As a warmup, the pilots will conduct parabolas at Martian gravity (about one third that of earth's), lunar (one sixth earth's), and finally zero gravity. If they do too mild a parabola, we won't become weightless; too aggressive and we'll all be pinned to the ceiling. As the plane climbs there is a feeling of intense pressure, as if my internal organs are made of lead. We are pulling 1.8 Gs, almost double earth's gravity. When the plane reaches about 34,000 feet, there's a sudden release. Instantly everybody is standing, bounding up and down as light as feathers and laughing hysterically. I jump up and bounce right off the eight-foot ceiling. I weigh 60 pounds, give or take. Then, boom, gravity is restored and we are all pinned to the floor.
We pull up again, this time at lunar gravity, and passengers are doing one-handed push-ups with other people lying on their backs. A woman executes a full Matrix move, running up the wall and across the ceiling before we are all squished to the mat again. It's total regression: A group of well-heeled, mature professionals -- people with Ph.D.'s, with 401(k)s -- is morphed into a bunch of seven-year-olds having a rec-room pillow fight.

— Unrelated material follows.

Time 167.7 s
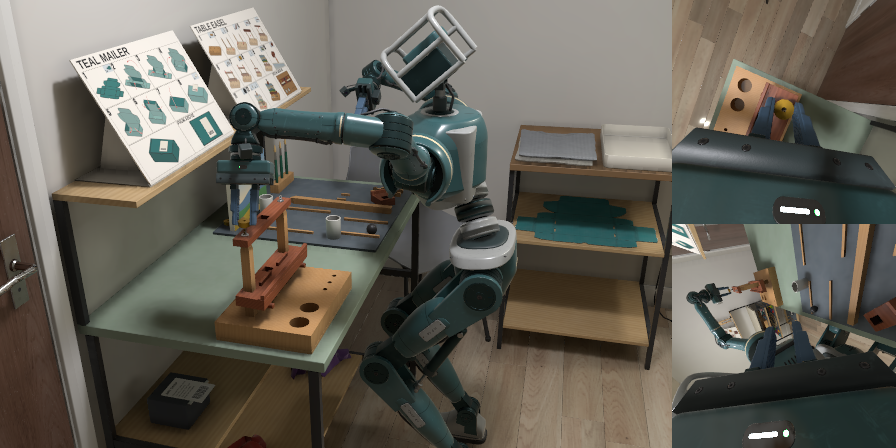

Then things get really strange. The plane climbs steeply, and suddenly I am floating four feet above the floor. The flight director opens a water bottle and amoebic globules wobble through the air. Weightlessness is like swimming in breathable water; I try to dog-paddle but there's nothing to push against. My fellow astronerds are shrieking in delight, drifting, pirouetting, cannonballing off the walls. Bill House does a backflip. A balding participant has a comb-over blowout, his shock of hair drifting up like kelp. One of the Zero-G instructors opens a bag of toys, and a Slinky expands and contracts in midair. A Nerf football travels end over end, a slow-motion replay of a field goal. Thirty seconds later the flight director shouts, "Feet down!" and we are flattened again.
This happens 10 times in a row. I try one-fingered handstands, elaborate dance moves, clinging to the ceiling like a human fly. Twenty-seven people who spend their lives succumbing to gravity are suddenly granted a pardon. Of course, none of us is really weightless. We are in fact plunging toward the Gulf of Mexico at the same speed as our airplane. We are viscerally experiencing Einstein's great revelation, which led to his General Theory of Relativity: A falling body is at times indistinguishable from a floating body.

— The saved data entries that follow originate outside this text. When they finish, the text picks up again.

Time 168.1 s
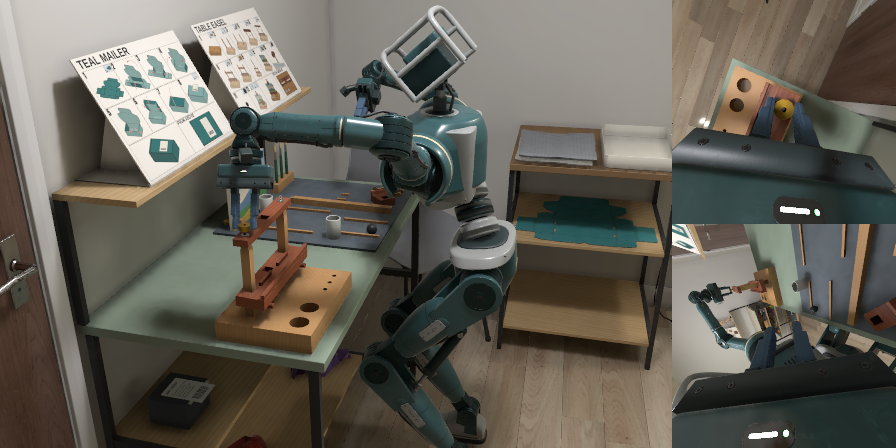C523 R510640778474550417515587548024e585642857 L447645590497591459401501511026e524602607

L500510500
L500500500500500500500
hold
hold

And then it's over. The plane levels out and we return to our bodies, sit down, buckle up. Everyone wants to go back to floating. Weightlessness is addictive, like some sort of space crack, and they give you just enough to get you hooked. Of course, for a total of five minutes of weightlessness at $12.50 per second, regular crack would have been considerably cheaper.

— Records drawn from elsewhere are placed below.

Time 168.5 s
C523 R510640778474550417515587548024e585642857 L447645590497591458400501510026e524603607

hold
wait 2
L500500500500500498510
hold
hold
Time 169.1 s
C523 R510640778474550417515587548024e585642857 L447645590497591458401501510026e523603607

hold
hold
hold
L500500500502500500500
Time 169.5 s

There will soon be many more (and more expensive) ways to get that weightless fix, if it's up to Lichtenberg, Diamandis, and other entrepreneurs who believe the future of space travel belongs to the private sphere. Aviation billionaire Richard Branson plans to start selling $220,000 suborbital flights on Virgin Galactic by 2007. Zero-G wants to help train the first civilian astronauts. [...]
I, for one, am completely sold on the idea of space tourism. It's not until the postflight reception back at the casino, where I almost drop a beer that's handed to me, that I realize I've stopped believing in gravity. I drift around the pinging rows of slot machines in my flight suit, dreaming of the wild blue yonder, not caring what any of the earthlings think. Make me a reservation at the Mars Hotel, Mr. Diamandis.